Hey purrkitty. That sounds backwards to me, at least for how most drag cars would be set up. For drag racing, you want it stiff in the back. This is newton's 3rd law. If the suspension is "collapsing" that means that the tire is being pulled away from the ground. If the distance between the body and the suspension stays the same or increases, that means the force on the tire is going the opposite direction, which means it's planting the tire. Good "squat" is the tire biting down into the track and wrinkling up. I read online people talking about squat like it is a good thing. I guess that's what they mean, the tire smooshing which makes it look like the body is going down. But I am old enough that sometimes the words people use have changed, lol. It's always confusing to me to read that.
In the "old" days (the 80's ha ha), we talked about anti-squat bars, etc., which were used to keep the body from squatting, or we would run air bags, or a stiffer spring and lakewood drag shocks, or an adjustable shock, or lowering brackets for the lower control arms. Anti squat bars, like on my chevelle, shorten the instant center. Nowadays on 3 link or 4 link solid axle street cars everyone uses lowering brackets for the rear mounting point of the lower control arms to achieve the same effect rather than raising the diff mounting point of the upper arms. IRS is a whole different game, of which I don't know much.
Watch a street car at the track, especially if it's a stick, and if they have stock suspension you'll see the back end squat down ever time they shift, and they are probably also losing traction momentarily.
In the front, run loose. Adjustable shock. My mustang I set the front shock on 3 and the rear on 8 (12 being the stiffest setting).
I haven't found that unbolting the front sway bar matters if you still have the same spring and shock. But I haven't checked this on my hellcat, just other cars like my Chevelle and mustang. Front springs have to have stored energy so there is front end travel and an adjustable shock. Measure from the edge of the fender, right above the tire to the ground, and then start jacking up that side until the tire is almost off the ground. Measure down from the fender again. That difference is your front end travel. I had like 8 or 9" of travel on my Chevelle. Great for drag racing. Terrible for street driving. But it's easy to check just do what I described here and see if the front end travel changes when you disconnect the endlinks. Getting the weight off is another matter, so if someone were trying to save every pound it would make sense.
These modern cars are pretty amazing with how they can hook up without having the suspensions set up for drag racing. Today's race tires are probably a part of that too. A good track and really good tires make up for a lot of the poor setup in suspension, I guess. And, again, this modern IRS and all that is pretty darn cool.
To really see how much the car squats in terms of the body relationship to the suspension, put a zip tie on the shock and make a pass. Then look and see how far the zip tie moved up.
The one thing I wish the hellcats had is an adjustable rear shock.
Pretty cool that the SS has a setting like that for drag racing.
Front drag shocks usually come in 90/10, 80/20, or 60/40. The first number is how easily it will extend and the second is how easily it will compress.
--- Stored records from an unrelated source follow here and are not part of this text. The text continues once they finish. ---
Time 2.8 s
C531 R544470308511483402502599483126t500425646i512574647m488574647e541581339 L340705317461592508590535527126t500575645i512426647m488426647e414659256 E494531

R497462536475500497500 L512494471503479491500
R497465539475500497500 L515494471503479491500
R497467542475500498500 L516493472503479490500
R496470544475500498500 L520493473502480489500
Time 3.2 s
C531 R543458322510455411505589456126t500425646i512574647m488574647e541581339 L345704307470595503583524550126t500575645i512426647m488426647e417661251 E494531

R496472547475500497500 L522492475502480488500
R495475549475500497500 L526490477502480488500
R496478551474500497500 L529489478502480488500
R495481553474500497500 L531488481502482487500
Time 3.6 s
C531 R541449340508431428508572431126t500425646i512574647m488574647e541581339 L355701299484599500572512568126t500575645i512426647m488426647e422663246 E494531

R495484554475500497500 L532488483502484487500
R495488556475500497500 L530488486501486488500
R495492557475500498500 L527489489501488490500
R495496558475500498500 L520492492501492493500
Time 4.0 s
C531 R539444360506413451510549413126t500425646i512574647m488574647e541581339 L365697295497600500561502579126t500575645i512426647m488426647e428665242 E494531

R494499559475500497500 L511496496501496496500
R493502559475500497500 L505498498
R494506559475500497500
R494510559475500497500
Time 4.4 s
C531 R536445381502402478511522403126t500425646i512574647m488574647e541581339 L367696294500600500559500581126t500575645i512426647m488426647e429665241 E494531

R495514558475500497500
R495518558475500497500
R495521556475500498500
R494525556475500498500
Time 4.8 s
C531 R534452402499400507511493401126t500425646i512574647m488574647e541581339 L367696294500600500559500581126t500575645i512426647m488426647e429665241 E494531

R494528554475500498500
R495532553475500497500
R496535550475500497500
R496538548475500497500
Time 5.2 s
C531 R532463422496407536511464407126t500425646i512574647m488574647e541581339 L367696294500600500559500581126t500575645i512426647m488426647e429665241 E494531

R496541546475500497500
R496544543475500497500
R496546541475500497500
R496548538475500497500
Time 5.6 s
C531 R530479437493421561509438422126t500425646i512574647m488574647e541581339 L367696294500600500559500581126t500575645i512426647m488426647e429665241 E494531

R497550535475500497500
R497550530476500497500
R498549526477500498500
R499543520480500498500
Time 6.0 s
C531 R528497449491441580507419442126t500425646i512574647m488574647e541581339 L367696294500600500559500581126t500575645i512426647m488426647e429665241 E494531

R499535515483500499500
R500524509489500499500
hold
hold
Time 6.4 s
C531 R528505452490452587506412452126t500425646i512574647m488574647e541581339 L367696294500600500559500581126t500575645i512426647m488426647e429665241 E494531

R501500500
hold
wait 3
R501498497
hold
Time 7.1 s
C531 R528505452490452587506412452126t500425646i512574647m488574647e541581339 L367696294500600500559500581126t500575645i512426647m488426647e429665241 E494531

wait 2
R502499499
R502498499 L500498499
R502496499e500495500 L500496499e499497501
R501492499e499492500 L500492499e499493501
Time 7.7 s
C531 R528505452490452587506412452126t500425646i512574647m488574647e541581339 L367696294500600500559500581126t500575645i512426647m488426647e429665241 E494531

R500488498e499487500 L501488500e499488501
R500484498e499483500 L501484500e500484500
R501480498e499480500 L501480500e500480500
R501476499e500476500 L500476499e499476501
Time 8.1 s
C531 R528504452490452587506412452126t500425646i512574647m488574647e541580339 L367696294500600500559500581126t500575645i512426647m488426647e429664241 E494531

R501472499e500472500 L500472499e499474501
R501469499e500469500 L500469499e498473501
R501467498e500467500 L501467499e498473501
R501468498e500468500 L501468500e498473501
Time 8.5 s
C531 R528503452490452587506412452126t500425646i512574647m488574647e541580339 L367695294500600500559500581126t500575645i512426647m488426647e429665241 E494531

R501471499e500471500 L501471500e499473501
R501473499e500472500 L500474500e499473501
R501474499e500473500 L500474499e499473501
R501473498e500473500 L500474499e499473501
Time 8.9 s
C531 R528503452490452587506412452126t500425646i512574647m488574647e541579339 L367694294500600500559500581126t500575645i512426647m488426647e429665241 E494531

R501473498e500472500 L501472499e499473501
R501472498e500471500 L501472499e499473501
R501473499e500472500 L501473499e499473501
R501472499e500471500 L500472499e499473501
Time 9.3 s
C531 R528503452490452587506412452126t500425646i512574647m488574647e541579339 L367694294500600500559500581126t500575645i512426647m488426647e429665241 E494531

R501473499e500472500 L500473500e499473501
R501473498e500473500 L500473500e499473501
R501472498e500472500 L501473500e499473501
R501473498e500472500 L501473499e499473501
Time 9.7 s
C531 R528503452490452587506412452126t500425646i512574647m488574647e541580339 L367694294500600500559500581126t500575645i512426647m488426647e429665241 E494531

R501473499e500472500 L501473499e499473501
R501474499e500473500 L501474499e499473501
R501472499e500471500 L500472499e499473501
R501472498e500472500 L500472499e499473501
The idea is for it to extend quickly and then stay there and slowly come back down, etc. So a 90/10 shock basically extends 9 times more easily than it compresses. For rear shocks it might be 50/50 or whatever. I have single adj on my mustang so it changes both extension and compression together. A double adjustable shock you can control the compression and extension separately. I've never had a car that was fast enough to need double adjustable, lol, but my friend has a chevelle that runs 6.40s in the 1/8 lifting to stay legal, at 5500 DA and he really has that thing dialed in, all motor. The shocks are $$$.
I also haven't found that an adjust front shock doesn't matter much if you are still using the stock front spring since the spring rate isn't designed for stored energy to allow the front end to travel.
Dang I wrote a lot. Sorry about that everyone.